Model-based RL/control have gained significant traction in robotics. Yet, these approaches often remain data-inefficient and lack the explainability of hand-engineered solutions. This makes them difficult to debug/integrate in safety-critical settings. However, in many systems, prior knowledge of environment kinematics/dynamics is available. Incorporating such priors can help address the aforementioned problems by reducing problem complexity and the need for exploration, while also facilitating the expression of the decisions taken by the agent in terms of physically meaningful entities. Our aim with this paper is to illustrate and support this point of view via a case-study. We model a payload manipulation problem based on a real robotic system, and show that leveraging prior knowledge about the dynamics of the environment in an MPC framework can lead to improvements in explainability, safety and data-efficiency, leading to satisfying generalization properties with less data.
Paper Structure (11 sections, 14 equations, 4 figures, 2 tables)

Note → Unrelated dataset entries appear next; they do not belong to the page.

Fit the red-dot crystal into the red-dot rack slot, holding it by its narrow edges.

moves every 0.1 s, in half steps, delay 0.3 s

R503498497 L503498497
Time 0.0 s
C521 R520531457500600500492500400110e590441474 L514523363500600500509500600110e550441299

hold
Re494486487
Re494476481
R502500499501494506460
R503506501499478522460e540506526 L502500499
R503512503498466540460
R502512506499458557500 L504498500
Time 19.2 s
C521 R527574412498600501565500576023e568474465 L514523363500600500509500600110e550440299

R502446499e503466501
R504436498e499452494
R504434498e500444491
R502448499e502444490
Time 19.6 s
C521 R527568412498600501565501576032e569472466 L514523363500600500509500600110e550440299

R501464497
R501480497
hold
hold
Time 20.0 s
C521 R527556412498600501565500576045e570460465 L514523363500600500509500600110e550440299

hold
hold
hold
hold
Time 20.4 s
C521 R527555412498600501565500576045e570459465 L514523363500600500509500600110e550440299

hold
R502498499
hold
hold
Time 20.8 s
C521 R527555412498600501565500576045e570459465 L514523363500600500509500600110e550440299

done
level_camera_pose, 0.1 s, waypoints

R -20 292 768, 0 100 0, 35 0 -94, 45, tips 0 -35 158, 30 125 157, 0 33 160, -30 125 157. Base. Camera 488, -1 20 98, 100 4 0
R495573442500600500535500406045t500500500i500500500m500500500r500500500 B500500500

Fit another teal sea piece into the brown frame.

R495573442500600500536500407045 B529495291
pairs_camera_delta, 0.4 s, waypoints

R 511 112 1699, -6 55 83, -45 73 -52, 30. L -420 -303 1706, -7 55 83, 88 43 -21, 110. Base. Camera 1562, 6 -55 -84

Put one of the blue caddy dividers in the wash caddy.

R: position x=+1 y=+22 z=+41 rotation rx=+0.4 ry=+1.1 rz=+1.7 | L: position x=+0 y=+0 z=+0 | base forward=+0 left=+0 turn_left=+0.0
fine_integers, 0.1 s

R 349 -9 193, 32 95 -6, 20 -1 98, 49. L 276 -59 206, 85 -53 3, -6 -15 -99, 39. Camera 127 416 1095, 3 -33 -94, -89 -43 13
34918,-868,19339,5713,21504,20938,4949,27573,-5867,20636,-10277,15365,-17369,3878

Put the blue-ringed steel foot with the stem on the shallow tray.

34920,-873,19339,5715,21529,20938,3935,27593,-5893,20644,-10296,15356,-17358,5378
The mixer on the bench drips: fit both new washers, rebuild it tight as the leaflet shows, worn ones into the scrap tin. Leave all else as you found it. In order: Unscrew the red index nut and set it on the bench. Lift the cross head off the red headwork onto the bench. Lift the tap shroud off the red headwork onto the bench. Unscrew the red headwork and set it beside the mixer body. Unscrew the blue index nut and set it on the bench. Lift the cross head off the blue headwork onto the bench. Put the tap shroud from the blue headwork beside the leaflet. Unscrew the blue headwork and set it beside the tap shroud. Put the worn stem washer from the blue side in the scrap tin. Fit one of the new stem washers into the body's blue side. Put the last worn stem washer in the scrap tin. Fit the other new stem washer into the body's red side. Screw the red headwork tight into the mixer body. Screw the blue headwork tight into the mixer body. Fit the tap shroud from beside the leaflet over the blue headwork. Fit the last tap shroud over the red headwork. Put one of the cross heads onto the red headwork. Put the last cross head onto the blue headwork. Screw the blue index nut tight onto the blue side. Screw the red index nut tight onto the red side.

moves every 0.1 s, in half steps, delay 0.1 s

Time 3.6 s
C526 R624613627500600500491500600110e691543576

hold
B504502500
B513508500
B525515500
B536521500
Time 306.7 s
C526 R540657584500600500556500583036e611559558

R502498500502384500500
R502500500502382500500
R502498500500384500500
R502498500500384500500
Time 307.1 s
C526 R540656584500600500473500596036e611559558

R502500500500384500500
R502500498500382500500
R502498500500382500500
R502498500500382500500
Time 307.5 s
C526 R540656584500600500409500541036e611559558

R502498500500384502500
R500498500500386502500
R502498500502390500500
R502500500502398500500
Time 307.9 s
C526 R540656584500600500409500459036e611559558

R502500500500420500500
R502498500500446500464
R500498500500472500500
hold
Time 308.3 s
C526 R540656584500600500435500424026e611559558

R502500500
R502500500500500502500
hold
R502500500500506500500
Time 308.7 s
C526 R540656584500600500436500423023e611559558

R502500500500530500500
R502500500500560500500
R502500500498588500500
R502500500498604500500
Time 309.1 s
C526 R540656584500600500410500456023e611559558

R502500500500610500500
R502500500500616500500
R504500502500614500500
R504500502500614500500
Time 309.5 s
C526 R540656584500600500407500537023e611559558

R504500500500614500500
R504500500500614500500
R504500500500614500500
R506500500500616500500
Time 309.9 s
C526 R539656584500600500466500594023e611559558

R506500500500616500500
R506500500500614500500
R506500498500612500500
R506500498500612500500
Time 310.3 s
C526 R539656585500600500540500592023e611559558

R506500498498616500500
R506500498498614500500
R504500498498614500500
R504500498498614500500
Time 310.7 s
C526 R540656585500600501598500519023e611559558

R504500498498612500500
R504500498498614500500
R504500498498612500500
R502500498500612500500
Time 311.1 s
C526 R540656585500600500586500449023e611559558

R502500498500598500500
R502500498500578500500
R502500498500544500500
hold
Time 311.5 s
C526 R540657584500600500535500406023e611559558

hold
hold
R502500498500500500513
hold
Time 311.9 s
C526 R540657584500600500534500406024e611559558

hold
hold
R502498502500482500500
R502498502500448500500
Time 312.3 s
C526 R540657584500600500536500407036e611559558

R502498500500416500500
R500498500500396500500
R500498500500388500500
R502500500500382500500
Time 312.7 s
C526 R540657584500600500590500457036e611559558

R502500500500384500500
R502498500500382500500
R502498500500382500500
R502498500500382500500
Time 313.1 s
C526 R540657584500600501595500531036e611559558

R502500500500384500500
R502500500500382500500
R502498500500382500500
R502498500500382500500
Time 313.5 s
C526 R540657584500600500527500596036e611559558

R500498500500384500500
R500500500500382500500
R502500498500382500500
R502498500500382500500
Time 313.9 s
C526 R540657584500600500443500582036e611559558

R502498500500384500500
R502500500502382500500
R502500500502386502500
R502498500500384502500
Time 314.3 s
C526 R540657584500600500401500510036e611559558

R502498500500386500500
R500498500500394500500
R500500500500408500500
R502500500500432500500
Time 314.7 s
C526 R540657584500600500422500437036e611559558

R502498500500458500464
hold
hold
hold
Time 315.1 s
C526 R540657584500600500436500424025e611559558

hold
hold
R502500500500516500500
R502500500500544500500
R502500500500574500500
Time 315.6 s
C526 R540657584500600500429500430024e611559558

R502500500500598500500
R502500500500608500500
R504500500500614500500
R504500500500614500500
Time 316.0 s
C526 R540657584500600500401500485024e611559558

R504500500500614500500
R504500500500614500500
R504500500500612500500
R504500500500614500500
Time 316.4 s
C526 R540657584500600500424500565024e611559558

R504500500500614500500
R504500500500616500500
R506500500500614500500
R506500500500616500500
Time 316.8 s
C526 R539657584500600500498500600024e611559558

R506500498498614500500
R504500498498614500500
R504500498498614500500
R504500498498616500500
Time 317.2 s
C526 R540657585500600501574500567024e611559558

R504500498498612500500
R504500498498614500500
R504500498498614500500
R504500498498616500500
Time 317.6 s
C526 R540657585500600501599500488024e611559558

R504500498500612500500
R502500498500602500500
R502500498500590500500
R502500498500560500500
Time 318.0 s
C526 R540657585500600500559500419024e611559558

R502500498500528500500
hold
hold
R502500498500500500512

This paper contains 11 sections, 14 equations, 4 figures, 2 tables.

Figures (4)

  • Figure 1: (a) The SOTO2 robot (left) and its gripper (right), which is composed of two conveyor belts. The motion of each belt cover is set via independent velocity controls, and the distance between the two can be adjusted via position control. The aim of a control episode is to rotate boxes of varying and unknown mass distributions by $\frac{\pi}{2}$ in a safe manner, i.e. the box should either remain well balanced on the conveyors, or manipulation should safely be aborted. (b) Our pybullet simulation of the gripper, based on roller conveyors. (c, top) Initial conditions in each episode. (c, bottom) Target pose. (d) Example final state from a safe rotation, where the box stays well balanced. Depending on the mass distribution and the center of mass, this can be difficult to achieve, leading to unsafe rotation as shown in (e).
  • Figure 2: (a) Top view diagram of the two conveyor belts with illustrative force vectors $F_i$. The shaded volumes, which are those that rest on the conveyor belts, are used to compute torque, friction and the velocity control to force mapping. They are denoted $S_1$ (green) and $S_2$ (red) in the text. (b) Top view illustration of the conveyors with a box on top of them, along with the referential $x,y$ attached to the conveyors. Also shown are the different position and velocity controls. The position controls $\delta p^+_i,\delta p^-_i$ can move the conveyors closer or apart along the $y$ axis, and the velocity controls $\delta v^+_i,\delta v^-_i$ move the surface of the conveyors up/down along the $x$ axis. The action space is thus in $\mathbb{R}^4$. (c,d) Example of ground truth and estimated mass distributions. Each distribution is approximated by a binary occupancy grid and a total mass value $M$, equally distributed between the occupied cells. In our implementation, an infinitesimal positive value is added to the mass of each voxel, in order to avoid degenerate cases with zero friction at contact points. The predicted mass distribution is used to compute the moments of inertia matrix and the center of mass.
  • Figure 3: (a,b) Mappings obtained between applied velocity controls to the different $F_i$. (c) Balance score obtained on the $30$ non-hazardous mass distributions. The shaded area corresponds to one standard deviation around the median. Note that the maximum error (dashed red lines) is caused by an inaccurate prediction from $\hat{\Pi}$.
  • Figure 4: Mass distributions (referred to as Distributions A,B,C,D) used in the first set of experiments.